Lori Wilde ist ein herzergreifender (Weihnachts-) Roman gelungen. Sie verknüpft eine wunderschöne Weihnachtslegende mit einer Liebesgeschichte, die nicht ohne Probleme abläuft. Lori Wilde lässt die ganze Geschichte um die Weihnachtszeit (einer ohnehin ziemlich rührseligen Zeit) ablaufen, wobei ich denke, dass die Geschichte auch zu jeder anderen Zeit des Jahres Bestand hätte.
Sarah Collier hat sich im Alter von fünfzehn Jahren blamiert, als sie in die Hochzeit des Mannes, den sie im Traum gesehen hatte, hereinplatzt und ihn überzeugen will, dass er für sie vorbestimmt ist. Aufgrund dieser Blamage verwandelt sie sich von dem vormals extrem romantischen und idealistischen Teenager in eine nüchterne realistische Frau, die nicht mehr an die Liebe und an Vorbestimmung glaubt.
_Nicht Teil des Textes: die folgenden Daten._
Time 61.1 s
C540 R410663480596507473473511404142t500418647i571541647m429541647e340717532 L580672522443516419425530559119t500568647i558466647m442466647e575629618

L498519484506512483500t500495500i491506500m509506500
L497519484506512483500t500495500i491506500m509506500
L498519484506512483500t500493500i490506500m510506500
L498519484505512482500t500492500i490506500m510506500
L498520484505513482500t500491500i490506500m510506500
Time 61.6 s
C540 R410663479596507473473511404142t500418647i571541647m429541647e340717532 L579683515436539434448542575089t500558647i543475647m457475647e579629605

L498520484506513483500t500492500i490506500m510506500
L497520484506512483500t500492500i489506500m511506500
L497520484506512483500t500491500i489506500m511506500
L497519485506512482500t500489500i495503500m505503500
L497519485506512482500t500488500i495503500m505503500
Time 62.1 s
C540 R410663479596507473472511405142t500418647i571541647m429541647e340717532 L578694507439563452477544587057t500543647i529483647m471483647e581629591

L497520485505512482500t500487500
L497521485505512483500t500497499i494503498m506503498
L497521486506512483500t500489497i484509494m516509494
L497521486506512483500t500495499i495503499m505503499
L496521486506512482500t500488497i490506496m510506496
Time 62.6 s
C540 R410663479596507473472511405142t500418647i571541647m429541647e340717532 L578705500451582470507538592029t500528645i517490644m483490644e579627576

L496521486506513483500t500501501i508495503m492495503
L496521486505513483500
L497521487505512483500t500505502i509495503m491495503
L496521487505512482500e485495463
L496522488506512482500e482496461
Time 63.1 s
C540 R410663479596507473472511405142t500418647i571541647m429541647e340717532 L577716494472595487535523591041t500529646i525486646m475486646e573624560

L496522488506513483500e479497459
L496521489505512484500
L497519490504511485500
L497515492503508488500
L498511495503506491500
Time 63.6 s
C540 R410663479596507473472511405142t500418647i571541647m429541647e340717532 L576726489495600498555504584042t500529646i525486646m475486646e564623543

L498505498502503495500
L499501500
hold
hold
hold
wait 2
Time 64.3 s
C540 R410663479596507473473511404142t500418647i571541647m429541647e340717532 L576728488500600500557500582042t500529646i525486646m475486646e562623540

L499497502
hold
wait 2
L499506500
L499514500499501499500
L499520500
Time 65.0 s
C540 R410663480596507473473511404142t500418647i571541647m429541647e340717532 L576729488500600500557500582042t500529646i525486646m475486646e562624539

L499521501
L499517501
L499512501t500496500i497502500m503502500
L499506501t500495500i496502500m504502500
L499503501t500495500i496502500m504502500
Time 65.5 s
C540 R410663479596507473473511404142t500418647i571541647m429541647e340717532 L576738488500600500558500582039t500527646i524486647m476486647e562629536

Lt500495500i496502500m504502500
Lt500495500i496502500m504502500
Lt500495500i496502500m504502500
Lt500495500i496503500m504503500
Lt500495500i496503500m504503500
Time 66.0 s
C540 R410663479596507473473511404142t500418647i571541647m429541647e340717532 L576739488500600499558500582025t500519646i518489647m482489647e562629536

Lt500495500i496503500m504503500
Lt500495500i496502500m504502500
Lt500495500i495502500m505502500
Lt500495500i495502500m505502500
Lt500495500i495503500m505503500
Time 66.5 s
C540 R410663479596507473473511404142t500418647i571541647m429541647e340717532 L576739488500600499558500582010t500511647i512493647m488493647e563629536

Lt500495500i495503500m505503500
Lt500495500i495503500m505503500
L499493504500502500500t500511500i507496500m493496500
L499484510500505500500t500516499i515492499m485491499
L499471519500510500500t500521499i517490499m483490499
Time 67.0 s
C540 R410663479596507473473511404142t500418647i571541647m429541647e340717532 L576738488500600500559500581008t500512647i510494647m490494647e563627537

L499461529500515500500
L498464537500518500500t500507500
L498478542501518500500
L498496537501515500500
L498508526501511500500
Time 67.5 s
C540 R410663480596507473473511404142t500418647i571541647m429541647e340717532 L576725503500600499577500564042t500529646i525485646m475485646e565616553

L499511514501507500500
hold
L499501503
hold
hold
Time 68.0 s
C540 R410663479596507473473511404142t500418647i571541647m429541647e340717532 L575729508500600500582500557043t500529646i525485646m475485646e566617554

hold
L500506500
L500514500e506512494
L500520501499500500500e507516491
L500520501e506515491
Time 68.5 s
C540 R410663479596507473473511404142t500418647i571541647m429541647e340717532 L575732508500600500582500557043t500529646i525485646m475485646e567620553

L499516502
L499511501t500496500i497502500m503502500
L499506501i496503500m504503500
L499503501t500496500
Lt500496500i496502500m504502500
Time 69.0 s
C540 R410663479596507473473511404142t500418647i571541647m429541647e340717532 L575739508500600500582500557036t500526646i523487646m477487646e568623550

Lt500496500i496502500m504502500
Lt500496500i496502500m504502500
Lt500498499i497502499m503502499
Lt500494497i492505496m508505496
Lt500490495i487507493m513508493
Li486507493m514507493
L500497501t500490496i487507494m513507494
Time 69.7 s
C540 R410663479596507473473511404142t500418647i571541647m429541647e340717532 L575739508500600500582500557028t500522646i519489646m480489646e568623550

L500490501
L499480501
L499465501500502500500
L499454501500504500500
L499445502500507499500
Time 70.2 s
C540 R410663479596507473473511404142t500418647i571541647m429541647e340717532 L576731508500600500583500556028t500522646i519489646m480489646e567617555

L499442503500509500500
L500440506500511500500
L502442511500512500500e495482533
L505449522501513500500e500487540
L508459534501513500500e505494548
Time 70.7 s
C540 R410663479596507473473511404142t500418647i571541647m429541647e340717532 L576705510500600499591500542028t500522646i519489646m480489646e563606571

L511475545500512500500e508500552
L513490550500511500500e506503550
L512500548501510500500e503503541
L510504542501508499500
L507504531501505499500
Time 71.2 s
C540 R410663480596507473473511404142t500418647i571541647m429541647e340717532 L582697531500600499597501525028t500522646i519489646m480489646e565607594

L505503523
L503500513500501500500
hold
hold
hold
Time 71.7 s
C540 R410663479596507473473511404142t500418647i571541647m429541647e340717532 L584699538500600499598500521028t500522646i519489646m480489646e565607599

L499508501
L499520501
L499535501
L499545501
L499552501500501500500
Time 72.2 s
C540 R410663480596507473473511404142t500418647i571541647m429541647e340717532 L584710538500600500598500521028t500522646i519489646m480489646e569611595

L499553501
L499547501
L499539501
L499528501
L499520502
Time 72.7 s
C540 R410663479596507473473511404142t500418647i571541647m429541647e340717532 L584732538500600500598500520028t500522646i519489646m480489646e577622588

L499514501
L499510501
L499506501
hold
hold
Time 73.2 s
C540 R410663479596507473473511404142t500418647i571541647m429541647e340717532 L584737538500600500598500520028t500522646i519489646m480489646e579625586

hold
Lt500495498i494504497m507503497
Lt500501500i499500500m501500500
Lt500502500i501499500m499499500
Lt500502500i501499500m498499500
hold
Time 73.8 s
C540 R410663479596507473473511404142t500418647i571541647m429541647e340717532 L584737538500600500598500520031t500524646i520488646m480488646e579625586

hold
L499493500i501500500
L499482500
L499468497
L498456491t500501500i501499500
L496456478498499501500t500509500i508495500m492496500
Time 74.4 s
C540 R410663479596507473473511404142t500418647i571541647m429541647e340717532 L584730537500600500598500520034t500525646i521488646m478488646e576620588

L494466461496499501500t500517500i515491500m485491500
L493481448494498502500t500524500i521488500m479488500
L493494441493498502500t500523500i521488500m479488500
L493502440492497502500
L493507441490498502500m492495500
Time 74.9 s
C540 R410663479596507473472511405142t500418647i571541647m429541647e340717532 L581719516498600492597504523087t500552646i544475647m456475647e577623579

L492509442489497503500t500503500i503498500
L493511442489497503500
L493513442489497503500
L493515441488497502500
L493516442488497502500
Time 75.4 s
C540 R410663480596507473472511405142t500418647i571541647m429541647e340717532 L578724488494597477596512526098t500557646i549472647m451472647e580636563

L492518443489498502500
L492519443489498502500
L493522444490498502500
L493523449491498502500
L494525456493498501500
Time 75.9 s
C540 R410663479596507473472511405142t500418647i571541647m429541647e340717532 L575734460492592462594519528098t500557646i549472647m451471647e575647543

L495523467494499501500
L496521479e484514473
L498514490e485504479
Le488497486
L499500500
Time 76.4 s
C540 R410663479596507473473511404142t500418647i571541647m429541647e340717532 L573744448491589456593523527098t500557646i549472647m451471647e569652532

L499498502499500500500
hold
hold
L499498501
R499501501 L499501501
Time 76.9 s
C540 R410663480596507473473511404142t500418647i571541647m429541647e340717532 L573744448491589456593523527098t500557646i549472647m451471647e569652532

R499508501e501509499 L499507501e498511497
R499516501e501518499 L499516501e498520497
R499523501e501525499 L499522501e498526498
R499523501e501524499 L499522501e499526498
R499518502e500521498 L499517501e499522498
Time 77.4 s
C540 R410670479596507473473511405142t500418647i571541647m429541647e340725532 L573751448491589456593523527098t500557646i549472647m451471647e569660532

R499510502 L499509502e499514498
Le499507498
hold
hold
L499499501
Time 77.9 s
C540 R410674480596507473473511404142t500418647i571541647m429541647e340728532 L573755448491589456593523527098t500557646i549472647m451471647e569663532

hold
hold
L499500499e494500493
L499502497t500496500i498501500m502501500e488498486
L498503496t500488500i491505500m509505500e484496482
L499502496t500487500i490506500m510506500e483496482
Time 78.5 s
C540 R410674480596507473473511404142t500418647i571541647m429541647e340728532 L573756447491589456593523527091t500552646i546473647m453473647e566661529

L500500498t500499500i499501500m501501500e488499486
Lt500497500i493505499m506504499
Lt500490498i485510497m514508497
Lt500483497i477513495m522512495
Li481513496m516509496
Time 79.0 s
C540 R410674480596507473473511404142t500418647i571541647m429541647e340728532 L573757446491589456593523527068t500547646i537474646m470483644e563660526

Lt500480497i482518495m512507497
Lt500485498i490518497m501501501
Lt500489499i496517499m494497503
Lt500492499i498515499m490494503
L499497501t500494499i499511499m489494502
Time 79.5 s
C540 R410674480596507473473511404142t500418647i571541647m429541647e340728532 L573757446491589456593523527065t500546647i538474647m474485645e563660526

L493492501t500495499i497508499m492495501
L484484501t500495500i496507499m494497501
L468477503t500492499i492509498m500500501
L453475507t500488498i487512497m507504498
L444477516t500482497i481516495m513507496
Acht Jahre später kehrt Sarah, nun erfolgreiche Kinderbuchautorin, nach Twilight zurück, um den Herzenswunsch eines schwer erkrankten Mädchens zu erfüllen. Als sich dann herausstellt, dass das kleine Mädchen Travis Tochter ist und er inzwischen alleinerziehender Vater, überschlagen sich die Ereignisse und Gefühle von Sarah.
Lori Wilde hat die einzelnen Charaktere bis hin zu den Nebencharakteren sehr gut ausgearbeitet. Man fühlt stark mit ihnen mit und kann sich sehr gut in deren Situationen hineinversetzen. Auch wenn Sarah als Erwachsene vorgibt, nicht mehr sonderlich romantisch zu sein, erkennt man doch schnell, dass dem nicht so wirklich ist.
Insgesamt wird einem beim Lesen der Geschichte klar, dass nicht alles so ist, wie es scheint. Irgendwie scheint (fast) jeder im kleinen Örtchen irgendwelche Geheimnisse mit sich rumzutragen, die interessanterweise alle nach und nach gelüftet werden. Allerdings erschien mir dies nach einer Weile schon viel. Klar jeder hat irgendwie Geheimnisse, die er mit sich schleppt. Jedoch spielen hier viel zu viele große Geheimnisse eine Rolle:
Eine Frau, die für Geld ihr Kind weggeben hat; Travis Ex-Frau offenbart warum sie ihre kranke Tochter im Stich ließ; Sarah trägt nicht nur Narben auf ihrer Seele mit sich, uvm.
Abgesehen davon, dass zu viele Geheimnisse eine Rolle spielen, denke ich dass Lori Wilde ein wunderbarer Roman in schöner Kulisse gelungen ist, von der ich gerne mehr lesen würde. Allerdings denke, ich auch, dass das Ende etwas besser hätte ausgearbeitet werden können, da es zum Einen teilweise voraussehbar ist, zum Anderen aber auch Teilaspekte etwas unglaubwürdig wirken (Beziehung zu Sarahs Eltern und deren Einfluss auf ihr Verhalten).
Mit ein paar weniger mit Geheimnissen belasteten Personen hätte das Buch von mir durchaus 5 Punkte bekommen. Da ich allerdings denke, dass Lori Wilde hier ein wenig übertrieben hat, bekommt das Buch von mir insgesamt 4 Punkte.